Agnes Owens' sharp wit, dark humour and lean prose are expertly displayed in one of her finest achievements.
'Agnes Owens was an absolutely brilliant novelist' – Kirstin Innes
'A terrific writer' – Liz Lochhead
'Her black humour and piercing observation bear comparison with the work of Muriel Spark' – Guardian
Published to celebrate Agnes Owens' centenary year in 2026.
Agnes Owens was a Scottish author. She was born in Milngavie in 1926 and spent most of her life on the west coast of Scotland. She has been married twice and raised seven children, also working as a cleaner, typist and factory worker.

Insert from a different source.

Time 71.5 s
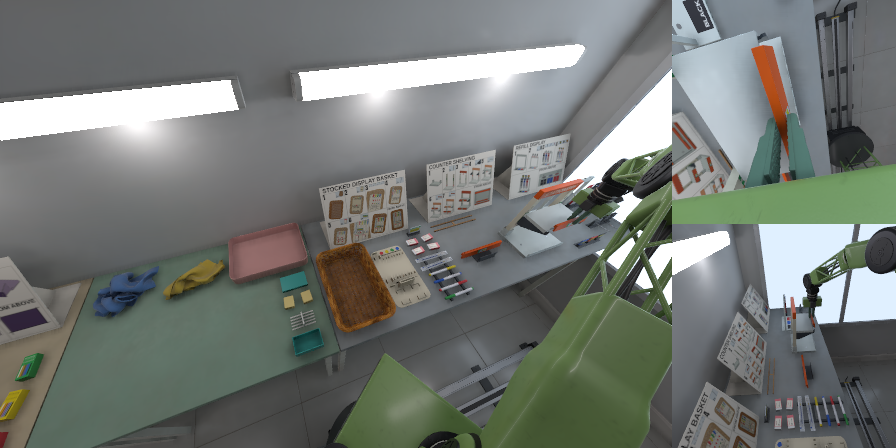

I enjoyed this - a lot! I tried to find 'For the Love of Willie' on Internet Archive, because Ilse's review came up - and I re-read it and noted that Owens is a Scottish writer. So I settled for this one, which is full of humour despite its rather bleak ending which has a distinct overlap with 'For the Love...".
It's a story about a family in the mid-fifties and I'm guessing the city is Glasgow, Scotland. There is a reference to the 'docks' where Betty goes to an Agency, looking for work ...'I climbed rickety wooden stairs'. Betty is dissatisfied with life and resorts to 'the drink' on every possible occasion. She has a loving husband, Adam and 2 children, but indulges in an affair with 'short-of-a-shilling' Brendan, Adam's brother. If you put the bits of information together you can work out Betty's age to be about 28, 29 - and yes she has a clearly flawed personality. It's very obvious from the start that things are not going to work out for her - as her employer Mr Robson notes:
'It would appear that this subject is a reckless young woman who will readily enter into a situation without any thought of consequences. Given certain factors she could be a danger to society. Without any qualms she sits on the other side of the screen with an air of expectation which would be frightening if it were not so interesting. Such simple tests have proved-'
Old Mr Robson, a should-be-retired lawyer reveals only too clearly his own weird disposition; he's the one who has asked Betty to undress, while he goes behind the screen.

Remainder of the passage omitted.